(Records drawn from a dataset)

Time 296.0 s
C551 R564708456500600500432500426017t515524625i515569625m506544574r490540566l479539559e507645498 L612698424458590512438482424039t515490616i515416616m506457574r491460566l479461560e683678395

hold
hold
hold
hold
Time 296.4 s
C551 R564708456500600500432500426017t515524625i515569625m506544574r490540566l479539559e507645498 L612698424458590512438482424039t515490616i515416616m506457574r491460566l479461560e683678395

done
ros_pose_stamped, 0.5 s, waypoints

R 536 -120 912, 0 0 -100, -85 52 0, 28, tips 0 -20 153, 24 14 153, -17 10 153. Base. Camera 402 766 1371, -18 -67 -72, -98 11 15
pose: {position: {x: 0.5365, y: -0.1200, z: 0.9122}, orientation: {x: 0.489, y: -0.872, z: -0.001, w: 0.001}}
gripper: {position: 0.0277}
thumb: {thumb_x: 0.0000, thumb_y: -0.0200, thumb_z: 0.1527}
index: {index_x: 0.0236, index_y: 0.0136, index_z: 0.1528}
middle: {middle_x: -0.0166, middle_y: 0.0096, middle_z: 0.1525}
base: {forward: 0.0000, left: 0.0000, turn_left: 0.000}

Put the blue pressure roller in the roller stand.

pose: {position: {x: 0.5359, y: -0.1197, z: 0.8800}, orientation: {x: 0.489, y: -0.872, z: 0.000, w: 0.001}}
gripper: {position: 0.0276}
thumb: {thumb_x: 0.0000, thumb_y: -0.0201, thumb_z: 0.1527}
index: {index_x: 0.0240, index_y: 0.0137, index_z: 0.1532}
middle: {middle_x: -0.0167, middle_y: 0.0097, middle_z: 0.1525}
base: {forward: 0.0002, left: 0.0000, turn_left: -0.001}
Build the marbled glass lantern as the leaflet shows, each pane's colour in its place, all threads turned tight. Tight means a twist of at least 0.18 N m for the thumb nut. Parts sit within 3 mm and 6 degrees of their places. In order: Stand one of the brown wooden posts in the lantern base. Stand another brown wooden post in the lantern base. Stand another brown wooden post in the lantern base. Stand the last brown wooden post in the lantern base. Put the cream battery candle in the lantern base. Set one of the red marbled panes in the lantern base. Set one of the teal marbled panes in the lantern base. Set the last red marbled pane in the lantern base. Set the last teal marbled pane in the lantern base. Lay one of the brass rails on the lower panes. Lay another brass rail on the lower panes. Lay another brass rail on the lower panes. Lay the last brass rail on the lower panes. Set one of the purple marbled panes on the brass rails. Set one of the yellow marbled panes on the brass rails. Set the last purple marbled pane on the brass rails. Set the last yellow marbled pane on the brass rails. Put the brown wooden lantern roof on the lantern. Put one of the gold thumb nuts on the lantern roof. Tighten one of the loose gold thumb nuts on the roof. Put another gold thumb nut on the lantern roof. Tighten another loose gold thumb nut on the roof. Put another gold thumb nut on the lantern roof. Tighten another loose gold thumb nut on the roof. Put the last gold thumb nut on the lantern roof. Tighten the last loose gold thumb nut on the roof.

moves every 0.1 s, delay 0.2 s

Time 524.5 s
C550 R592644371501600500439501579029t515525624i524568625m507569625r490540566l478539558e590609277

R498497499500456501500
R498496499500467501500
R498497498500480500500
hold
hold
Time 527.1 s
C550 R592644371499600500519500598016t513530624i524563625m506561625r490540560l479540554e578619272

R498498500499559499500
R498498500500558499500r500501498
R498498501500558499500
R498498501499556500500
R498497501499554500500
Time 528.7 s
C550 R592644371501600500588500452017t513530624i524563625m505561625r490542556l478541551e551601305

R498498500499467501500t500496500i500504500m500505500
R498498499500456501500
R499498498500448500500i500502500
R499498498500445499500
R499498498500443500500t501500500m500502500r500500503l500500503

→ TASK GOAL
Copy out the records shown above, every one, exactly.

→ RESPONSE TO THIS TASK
Time 296.0 s
C551 R564708456500600500432500426017t515524625i515569625m506544574r490540566l479539559e507645498 L612698424458590512438482424039t515490616i515416616m506457574r491460566l479461560e683678395

hold
hold
hold
hold
Time 296.4 s
C551 R564708456500600500432500426017t515524625i515569625m506544574r490540566l479539559e507645498 L612698424458590512438482424039t515490616i515416616m506457574r491460566l479461560e683678395

done
ros_pose_stamped, 0.5 s, waypoints

R 536 -120 912, 0 0 -100, -85 52 0, 28, tips 0 -20 153, 24 14 153, -17 10 153. Base. Camera 402 766 1371, -18 -67 -72, -98 11 15
pose: {position: {x: 0.5365, y: -0.1200, z: 0.9122}, orientation: {x: 0.489, y: -0.872, z: -0.001, w: 0.001}}
gripper: {position: 0.0277}
thumb: {thumb_x: 0.0000, thumb_y: -0.0200, thumb_z: 0.1527}
index: {index_x: 0.0236, index_y: 0.0136, index_z: 0.1528}
middle: {middle_x: -0.0166, middle_y: 0.0096, middle_z: 0.1525}
base: {forward: 0.0000, left: 0.0000, turn_left: 0.000}

Put the blue pressure roller in the roller stand.

pose: {position: {x: 0.5359, y: -0.1197, z: 0.8800}, orientation: {x: 0.489, y: -0.872, z: 0.000, w: 0.001}}
gripper: {position: 0.0276}
thumb: {thumb_x: 0.0000, thumb_y: -0.0201, thumb_z: 0.1527}
index: {index_x: 0.0240, index_y: 0.0137, index_z: 0.1532}
middle: {middle_x: -0.0167, middle_y: 0.0097, middle_z: 0.1525}
base: {forward: 0.0002, left: 0.0000, turn_left: -0.001}
Build the marbled glass lantern as the leaflet shows, each pane's colour in its place, all threads turned tight. Tight means a twist of at least 0.18 N m for the thumb nut. Parts sit within 3 mm and 6 degrees of their places. In order: Stand one of the brown wooden posts in the lantern base. Stand another brown wooden post in the lantern base. Stand another brown wooden post in the lantern base. Stand the last brown wooden post in the lantern base. Put the cream battery candle in the lantern base. Set one of the red marbled panes in the lantern base. Set one of the teal marbled panes in the lantern base. Set the last red marbled pane in the lantern base. Set the last teal marbled pane in the lantern base. Lay one of the brass rails on the lower panes. Lay another brass rail on the lower panes. Lay another brass rail on the lower panes. Lay the last brass rail on the lower panes. Set one of the purple marbled panes on the brass rails. Set one of the yellow marbled panes on the brass rails. Set the last purple marbled pane on the brass rails. Set the last yellow marbled pane on the brass rails. Put the brown wooden lantern roof on the lantern. Put one of the gold thumb nuts on the lantern roof. Tighten one of the loose gold thumb nuts on the roof. Put another gold thumb nut on the lantern roof. Tighten another loose gold thumb nut on the roof. Put another gold thumb nut on the lantern roof. Tighten another loose gold thumb nut on the roof. Put the last gold thumb nut on the lantern roof. Tighten the last loose gold thumb nut on the roof.

moves every 0.1 s, delay 0.2 s

Time 524.5 s
C550 R592644371501600500439501579029t515525624i524568625m507569625r490540566l478539558e590609277

R498497499500456501500
R498496499500467501500
R498497498500480500500
hold
hold
Time 527.1 s
C550 R592644371499600500519500598016t513530624i524563625m506561625r490540560l479540554e578619272

R498498500499559499500
R498498500500558499500r500501498
R498498501500558499500
R498498501499556500500
R498497501499554500500
Time 528.7 s
C550 R592644371501600500588500452017t513530624i524563625m505561625r490542556l478541551e551601305

R498498500499467501500t500496500i500504500m500505500
R498498499500456501500
R499498498500448500500i500502500
R499498498500445499500
R499498498500443500500t501500500m500502500r500500503l500500503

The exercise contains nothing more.